WASHINGTON — Some politicians think they’ve found a silver bullet for the impasse over the debt limit, except the bullet is made of platinum: Mint a $1 trillion coin, token of all tokens, and use it to flood the treasury with cash and drive Republicans crazy.
Even its serious proponents — who are not that many — call it a gimmick. They say it is an oddball way out of an oddball accounting problem that will have severe consequences to average people’s pocketbooks and the economy if it is not worked out in coming days.
But despite all the jokes about who should go on the face of the coin — Chuck E. Cheese? Donald Trump, to tempt or taunt the GOP? — there’s scholarship behind it, too. However improbable, it is conceivable the government could turn $1 trillion into a coin of the realm without lawmakers having a say.
How is this possible when the treasury secretary can’t simply print money to pay public debts? It’s because a quirky law from more than 20 years ago seems to allow the administration to mint coins of any denomination without congressional approval as long as they’re platinum.
The intent was to help with the production of commemorative coins for collectors, not to create a nuclear option in a fiscal crisis. Oops.
Specifically, the law says the treasury secretary “may mint and issue platinum bullion coins and proof platinum coins in accordance with such specifications, designs, varieties, quantities, denominations, and inscriptions as the Secretary, in the Secretary’s discretion, may prescribe from time to time.”
This is that time, in the view of coin advocates. But Treasury Secretary Janet Yellen, the White House and some Democrats slapped down the idea Tuesday, just as past leaders have done when the going got tough and radical quick-fixes emerged.
“The only thing kookier would be a politically inflicted default,” Sen. Mark Warner, D-Va, said of the coin.
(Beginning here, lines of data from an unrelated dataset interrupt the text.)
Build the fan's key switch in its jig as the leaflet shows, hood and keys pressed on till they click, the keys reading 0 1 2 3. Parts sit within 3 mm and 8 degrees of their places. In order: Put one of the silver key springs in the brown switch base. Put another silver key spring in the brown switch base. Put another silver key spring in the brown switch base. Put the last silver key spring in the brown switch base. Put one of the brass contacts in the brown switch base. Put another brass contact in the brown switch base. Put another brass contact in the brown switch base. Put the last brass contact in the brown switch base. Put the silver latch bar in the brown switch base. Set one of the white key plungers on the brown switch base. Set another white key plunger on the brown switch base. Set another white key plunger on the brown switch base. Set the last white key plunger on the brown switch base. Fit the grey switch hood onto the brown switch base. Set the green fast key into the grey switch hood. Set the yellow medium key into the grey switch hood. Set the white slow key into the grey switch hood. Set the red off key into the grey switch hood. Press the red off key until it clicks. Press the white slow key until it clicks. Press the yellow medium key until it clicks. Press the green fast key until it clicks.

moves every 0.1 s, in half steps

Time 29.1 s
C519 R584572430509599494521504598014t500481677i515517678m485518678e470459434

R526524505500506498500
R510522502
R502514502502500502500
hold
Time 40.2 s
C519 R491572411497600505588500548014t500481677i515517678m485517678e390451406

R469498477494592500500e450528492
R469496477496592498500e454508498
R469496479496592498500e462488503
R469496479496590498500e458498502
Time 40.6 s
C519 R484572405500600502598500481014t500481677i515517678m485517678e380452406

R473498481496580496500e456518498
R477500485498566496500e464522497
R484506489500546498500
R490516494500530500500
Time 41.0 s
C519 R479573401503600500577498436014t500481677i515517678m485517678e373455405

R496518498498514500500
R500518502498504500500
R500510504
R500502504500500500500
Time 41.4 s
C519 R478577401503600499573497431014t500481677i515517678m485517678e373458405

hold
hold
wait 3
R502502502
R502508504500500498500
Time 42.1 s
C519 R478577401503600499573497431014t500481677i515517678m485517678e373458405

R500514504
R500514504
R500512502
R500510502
Said Yellen, “What’s necessary is for Congress to show that the world can count on America paying its debt.” A platinum coin, she told CNBC, “is really a gimmick.”
Sure it is, said Rohan Grey, a Willamette University law professor and expert on fiscal policy.
“The fact that (the coin) represents an accounting gimmick is a source of its strength, rather than a weakness,” Grey wrote in a 2020-21 study in the Kentucky Law Journal. “The idea of ‘fighting an accounting problem with an accounting solution’ is entirely coherent … the debt ceiling itself can be viewed as one big, poorly designed accounting gimmick.”
The United States will hit the ceiling Oct. 18 unless Congress acts in time to suspend it. The two parties are in a stalemate in the Senate — Republicans unwilling to join Democrats in what used to be a routine exercise; Democrats holding back on using only their own votes to fix the problem.
That’s what makes a shiny coin with a 1 and 12 zeroes tempting to some, if that untested and audacious path actually would work.
But fraught questions arise for lots of Democrats as well as Republicans: Would they have wanted President Donald Trump to be ordering up mega-coins like Diet Cokes to his desk? Do they want the next president to have that power? Or even this one?
Other extraordinary possibilities have been floated, too, such as invoking the 14th Amendment’s guarantee that the “validity of the public debt of the United States, authorized by law … shall not be questioned,” which some scholars argue could be used to override the debt limit.
The White House has looked at all such options “and none of those options were viable,” press secretary Jen Psaki said. “So, we know that the only path forward here is through Congress acting.”
The debt ceiling was instituted in the World War I era to make it easier for the U.S. to issue war bonds without needing congressional approval each time. Legislators only needed to stay under the approved total.
Raising or suspending the ceiling has been a mostly uncontroversial task until recent times, because the debt comes mostly from spending that has already been approved by Congress or covers payments mandated by law. Now everything is fodder for a fight to the last minute.
The Treasury can’t introduce new currency into circulation, only the Fed can do that. In theory, the coin would be minted and deposited with the Fed and its value would make its way into Treasury’s general account and used to pay a whole lot of bills.
In practice, no one knows precisely how it would work and what problems, like inflation, would result. Democrats do not seem willing to upend a messy process that for generations has nevertheless stood as the gold standard in global credit.
The idea of a $1 trillion coin got attention in 2013 when President Barack Obama struggled to get Republicans on board. Donald Marron, a tax policy expert who had led the Congressional Budget Office during part of the Bush administration, thought it wasn’t a great idea — but not a terrible one, either.
“Analysts have considered a range of other options for avoiding default, including prioritizing payments, asserting the debt limit is unconstitutional, and temporarily selling the gold in Fort Knox,” Marron said then. “All raise severe practical, legal, and image problems. In this ugly group, the platinum coin looks relatively shiny.”
Still, he said, it sounds like an Austin Powers sequel or a “Simpsons” episode: “It lacks dignity.”